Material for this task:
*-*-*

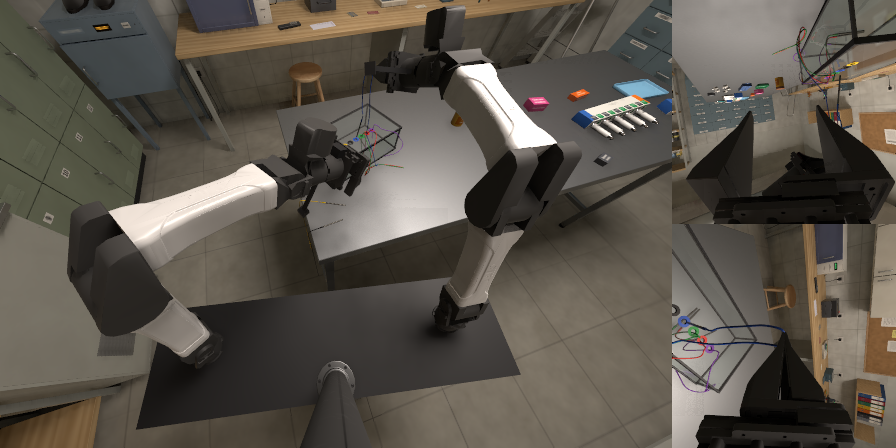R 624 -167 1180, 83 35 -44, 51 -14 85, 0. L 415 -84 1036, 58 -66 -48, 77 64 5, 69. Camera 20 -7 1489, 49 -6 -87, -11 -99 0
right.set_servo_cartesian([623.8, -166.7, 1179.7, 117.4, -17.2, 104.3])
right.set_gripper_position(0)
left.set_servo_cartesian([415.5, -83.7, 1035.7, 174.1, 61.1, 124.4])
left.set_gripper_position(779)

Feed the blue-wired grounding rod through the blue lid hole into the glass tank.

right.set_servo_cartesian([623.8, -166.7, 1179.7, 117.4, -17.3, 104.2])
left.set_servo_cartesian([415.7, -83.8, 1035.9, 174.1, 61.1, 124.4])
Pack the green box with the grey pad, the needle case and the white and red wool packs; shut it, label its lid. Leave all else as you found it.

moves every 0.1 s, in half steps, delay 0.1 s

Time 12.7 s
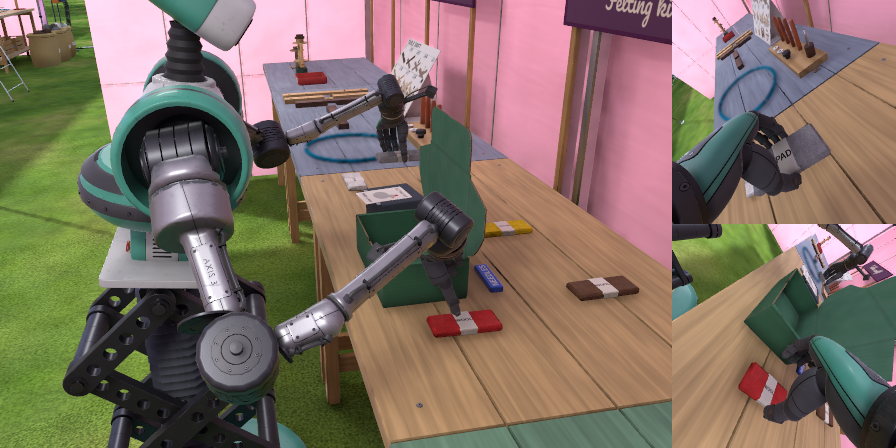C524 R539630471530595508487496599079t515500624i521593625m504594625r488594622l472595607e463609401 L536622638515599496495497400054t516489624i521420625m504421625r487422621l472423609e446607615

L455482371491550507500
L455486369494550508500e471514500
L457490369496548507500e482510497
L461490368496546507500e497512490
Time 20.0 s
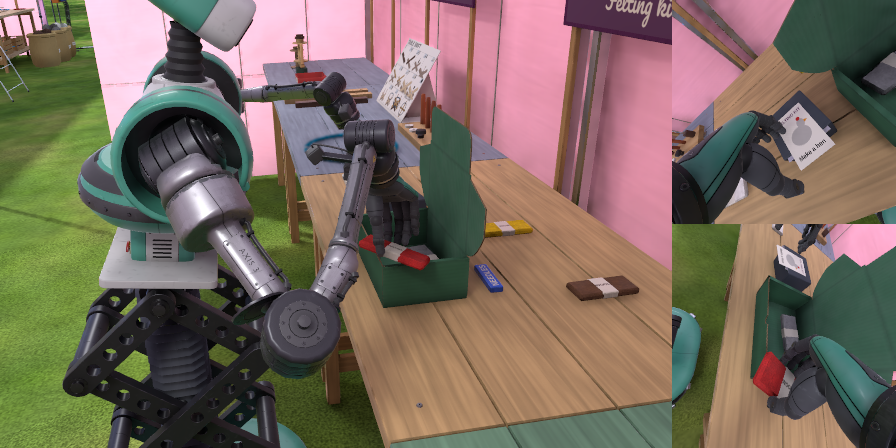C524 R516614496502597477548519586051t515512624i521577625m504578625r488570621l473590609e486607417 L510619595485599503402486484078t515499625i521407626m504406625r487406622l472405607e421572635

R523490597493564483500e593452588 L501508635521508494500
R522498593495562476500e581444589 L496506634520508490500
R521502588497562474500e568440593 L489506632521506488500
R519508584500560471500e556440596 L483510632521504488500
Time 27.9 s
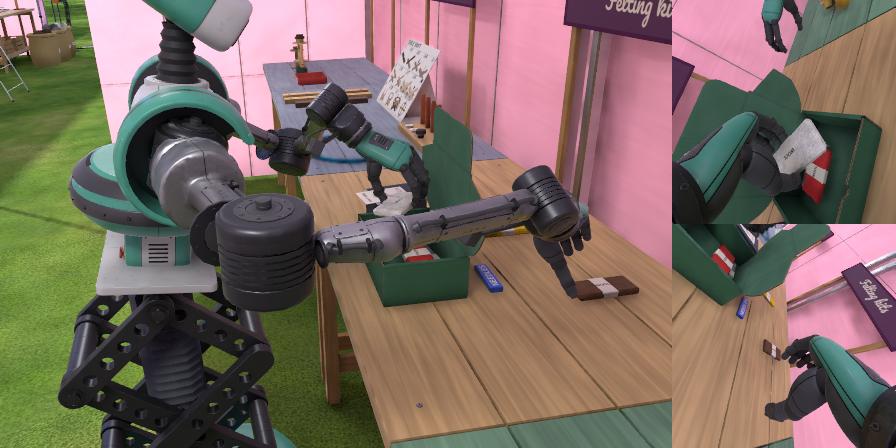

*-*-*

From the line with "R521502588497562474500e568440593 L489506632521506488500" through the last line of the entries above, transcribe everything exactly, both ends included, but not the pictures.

R521502588497562474500e568440593 L489506632521506488500
R519508584500560471500e556440596 L483510632521504488500
Time 27.9 s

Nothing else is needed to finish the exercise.